The Illuminate Database component is a full database toolkit for PHP, providing an expressive query builder, ActiveRecord style ORM, and schema builder. It currently supports MySQL, Postgres, MSSQL Server, and SQLite. We combined it with Illuminate FileSystem and Illuminate Console to make Artisan work with database related commands.
This app utilizes Composer to manage its dependencies.
First, download a copy of the composer.phar. Once you have the PHAR archive,
you can either keep it in your local project directory or move to usr/local/bin
to use it globally on your system. On Windows, you can use the Composer
Windows installer.
Download as zip, and unzip or clone this repository in your development machine. rename the folder to match your application
open terminal inside this newly created folder
composer install
This will install all the dependencies
Eloquent Application Template offers lluminate Database support along with Migration, Seeding and Artisan.
Note:- This template is built using Laravel Database
There is a sample API Class called Home in app/Http/Controllers directory that has the following success message
for the /(root) of the API.
{
"success": {
"code": 200,
"message": "Restler is up and running!"
}
}On your development machine, you can run the development server by running the
php artisan serve
on the project root.
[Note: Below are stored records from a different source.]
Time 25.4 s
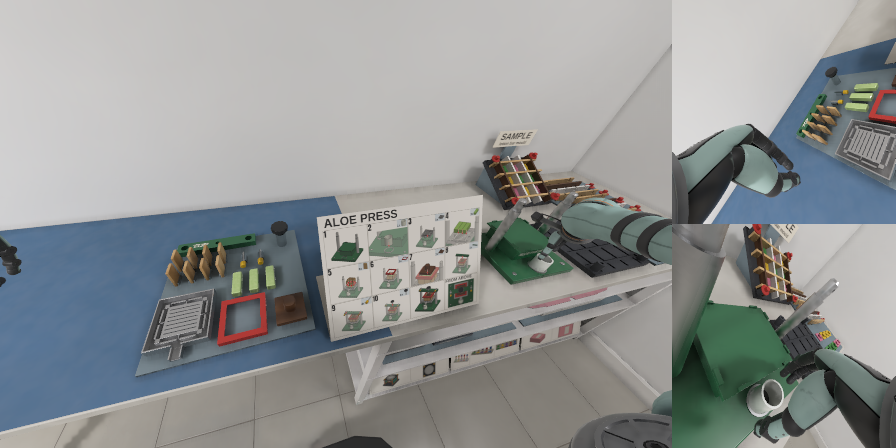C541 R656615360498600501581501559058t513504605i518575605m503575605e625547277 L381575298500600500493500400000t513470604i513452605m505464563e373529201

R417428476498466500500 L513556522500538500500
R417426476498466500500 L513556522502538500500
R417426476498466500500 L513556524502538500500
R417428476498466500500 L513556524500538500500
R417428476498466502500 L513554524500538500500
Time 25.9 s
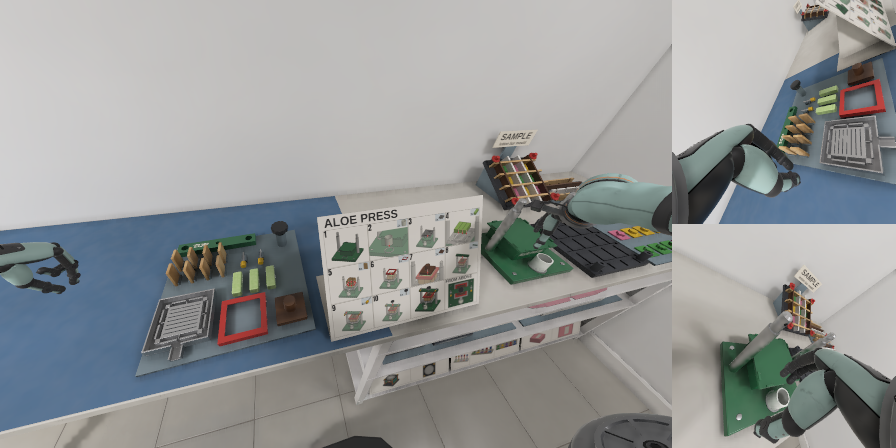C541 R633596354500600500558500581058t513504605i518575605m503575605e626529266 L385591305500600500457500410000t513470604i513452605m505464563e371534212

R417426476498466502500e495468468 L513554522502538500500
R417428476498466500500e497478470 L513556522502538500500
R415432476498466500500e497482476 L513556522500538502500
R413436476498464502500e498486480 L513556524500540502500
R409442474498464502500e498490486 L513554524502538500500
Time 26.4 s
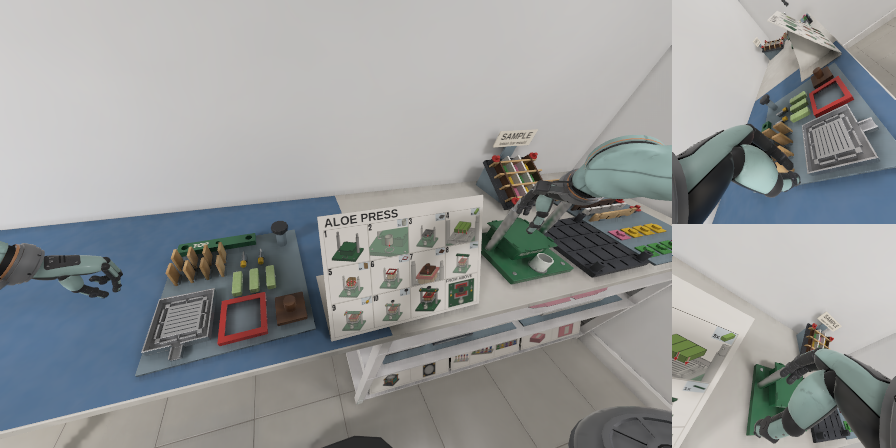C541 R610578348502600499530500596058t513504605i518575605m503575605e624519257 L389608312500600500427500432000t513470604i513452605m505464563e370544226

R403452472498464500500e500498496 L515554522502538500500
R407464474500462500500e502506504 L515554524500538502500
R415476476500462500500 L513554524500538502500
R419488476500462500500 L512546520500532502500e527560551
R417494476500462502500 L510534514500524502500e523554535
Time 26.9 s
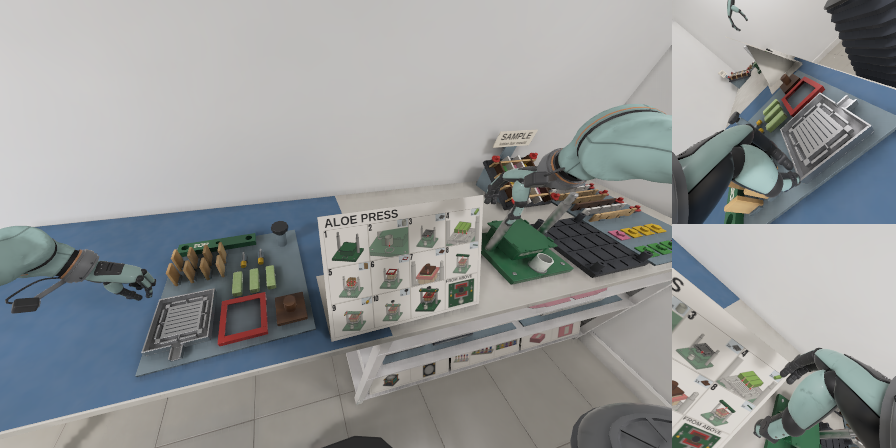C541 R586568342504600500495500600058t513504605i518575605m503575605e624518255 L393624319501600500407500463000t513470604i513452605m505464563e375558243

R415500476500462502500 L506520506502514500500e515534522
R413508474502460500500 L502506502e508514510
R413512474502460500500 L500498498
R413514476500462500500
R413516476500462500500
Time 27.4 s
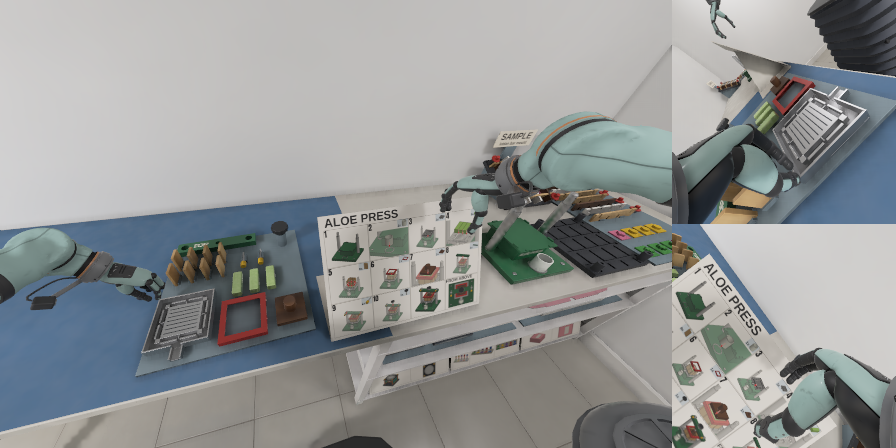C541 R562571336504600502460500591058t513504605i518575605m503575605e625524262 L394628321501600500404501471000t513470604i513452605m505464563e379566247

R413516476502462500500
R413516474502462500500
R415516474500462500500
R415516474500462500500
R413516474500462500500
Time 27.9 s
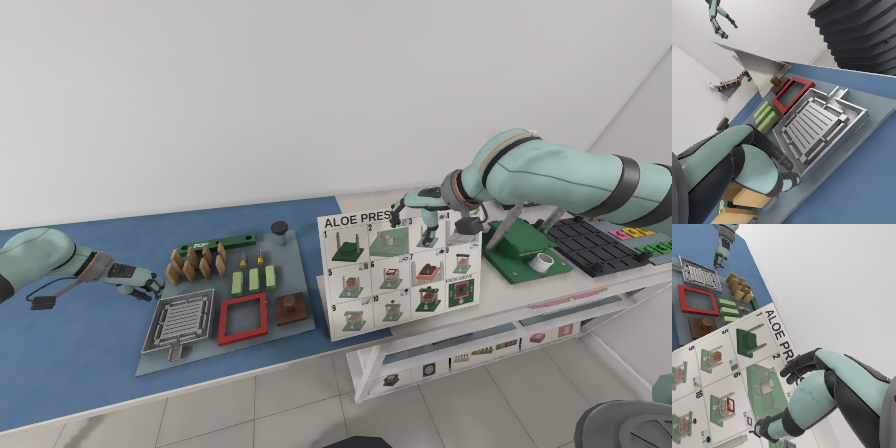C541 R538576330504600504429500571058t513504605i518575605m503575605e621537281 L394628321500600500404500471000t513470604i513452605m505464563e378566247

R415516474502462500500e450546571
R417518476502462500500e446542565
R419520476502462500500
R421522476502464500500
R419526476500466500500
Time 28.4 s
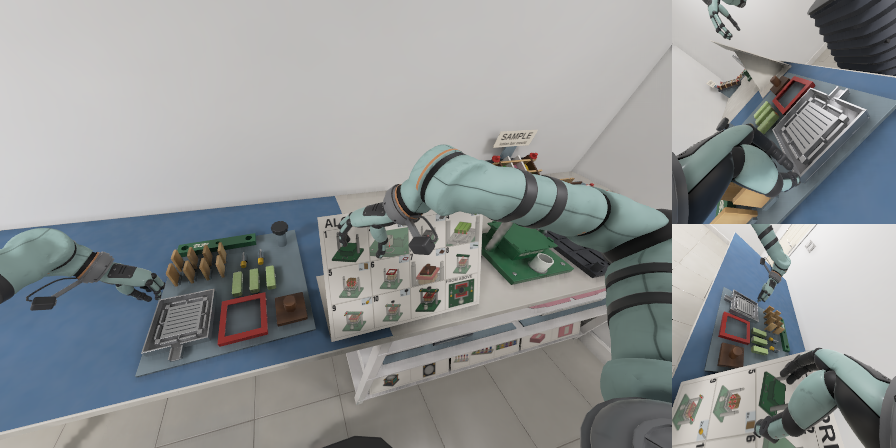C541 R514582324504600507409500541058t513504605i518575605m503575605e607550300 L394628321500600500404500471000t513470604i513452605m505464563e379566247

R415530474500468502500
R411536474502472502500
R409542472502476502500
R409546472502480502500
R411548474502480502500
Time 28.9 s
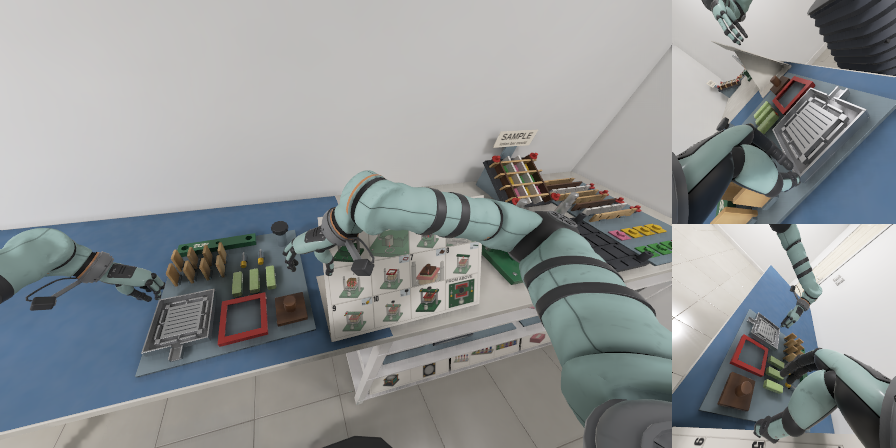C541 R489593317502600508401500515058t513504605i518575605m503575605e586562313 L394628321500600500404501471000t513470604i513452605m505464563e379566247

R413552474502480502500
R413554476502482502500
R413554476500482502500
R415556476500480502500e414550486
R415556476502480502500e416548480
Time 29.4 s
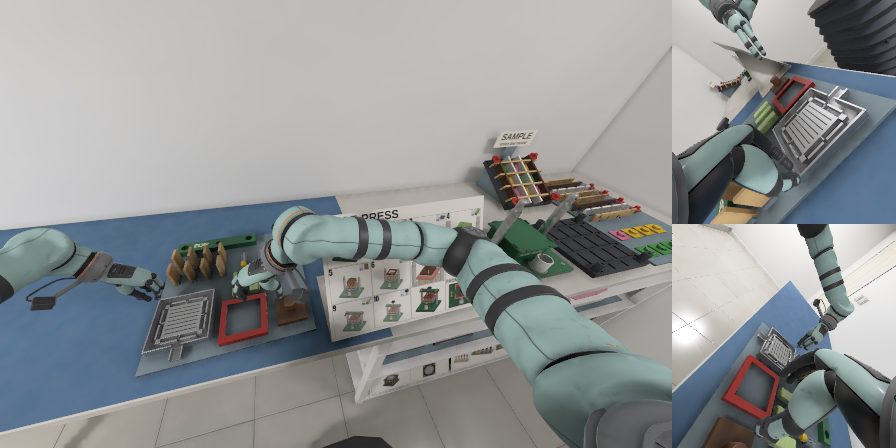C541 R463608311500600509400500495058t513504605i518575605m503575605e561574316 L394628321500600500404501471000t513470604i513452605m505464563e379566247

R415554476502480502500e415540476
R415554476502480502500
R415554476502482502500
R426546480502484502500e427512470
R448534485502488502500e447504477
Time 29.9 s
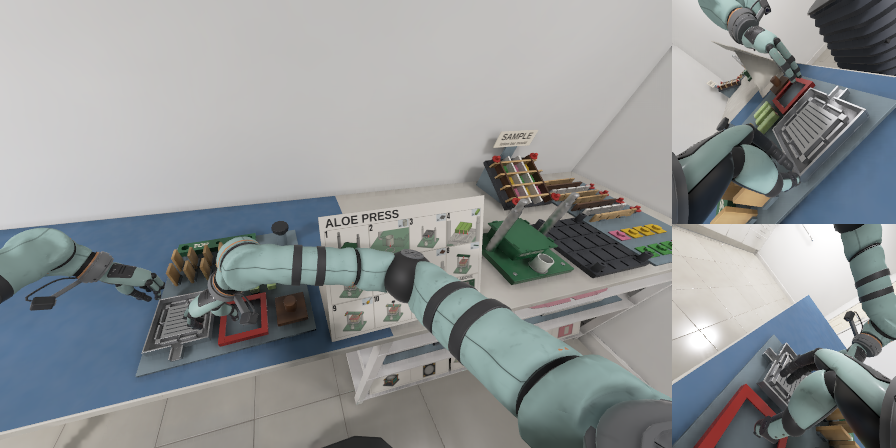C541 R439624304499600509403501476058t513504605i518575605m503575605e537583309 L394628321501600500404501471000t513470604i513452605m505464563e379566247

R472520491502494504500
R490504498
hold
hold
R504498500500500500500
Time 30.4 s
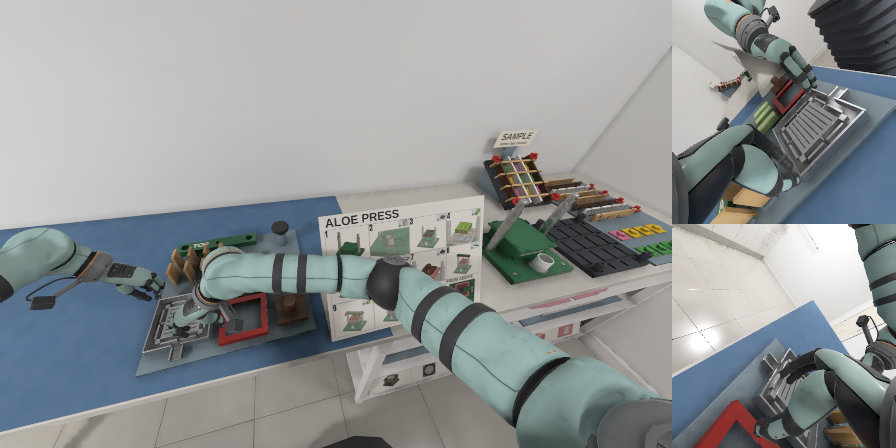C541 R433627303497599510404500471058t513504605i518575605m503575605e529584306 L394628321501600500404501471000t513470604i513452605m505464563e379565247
This will run the php development server at port 8000 on localhost by default. If you need to change that you may use the command line options as shown below
php artisan serve --port=8080
This project also comes with API Explorer based on swagger ui for testing and documenting the api. You can access that using the following url
http://localhost:8000/explorer/
index.php in the public folder includes the autoload.php in bootstrap folder which internally
uses composer autoloader. This enables lazy loading for all db and laravel related classes. Only when you call
one of the DB related class, database engine is initialized. So we get a very performant application.
Refer to all database related sections on Laravel 9 website.
This app uses sqlite database by default. So make sure the file exists by running the following command in the terminal
touch database/database.sqlite
Note:- Feel free to change the database by using an
.envfile or editingconfig/database.php
Check the database connection with the following command.
php artisan migrate:install
Migration table created successfully.
Next you will create a migration file for creating the new table, how about creating an API for writing reviews?
php artisan make:migration --create=reviews create_reviews_table
Created Migration: 2021_08_09_091427_create_reviews_table
Edit the database/migrations/2021_08_09_091427_create_reviews_table file to have the following content
Note:- date and time of calling the command will change the file name accordingly
<?php
use Illuminate\Database\Migrations\Migration;
use Illuminate\Database\Schema\Blueprint;
use Illuminate\Support\Facades\Schema;
return new class extends Migration
{
/**
* Run the migrations.
*
* @return void
*/
public function up()
{
Schema::create('reviews', function (Blueprint $table) {
$table->id();
$table->string('name');
$table->string('email');
$table->text('message');
$table->timestamps();
});
}
/**
* Reverse the migrations.
*
* @return void
*/
public function down()
{
Schema::dropIfExists('reviews');
}
};Here we are creating reviews table with the name, email, and message columns. Next we will run the migration tool so that this table will actually be created.
php artisan migrate
Migrating: 2014_10_12_000000_create_users_table
Migrated: 2014_10_12_000000_create_users_table (8.18ms)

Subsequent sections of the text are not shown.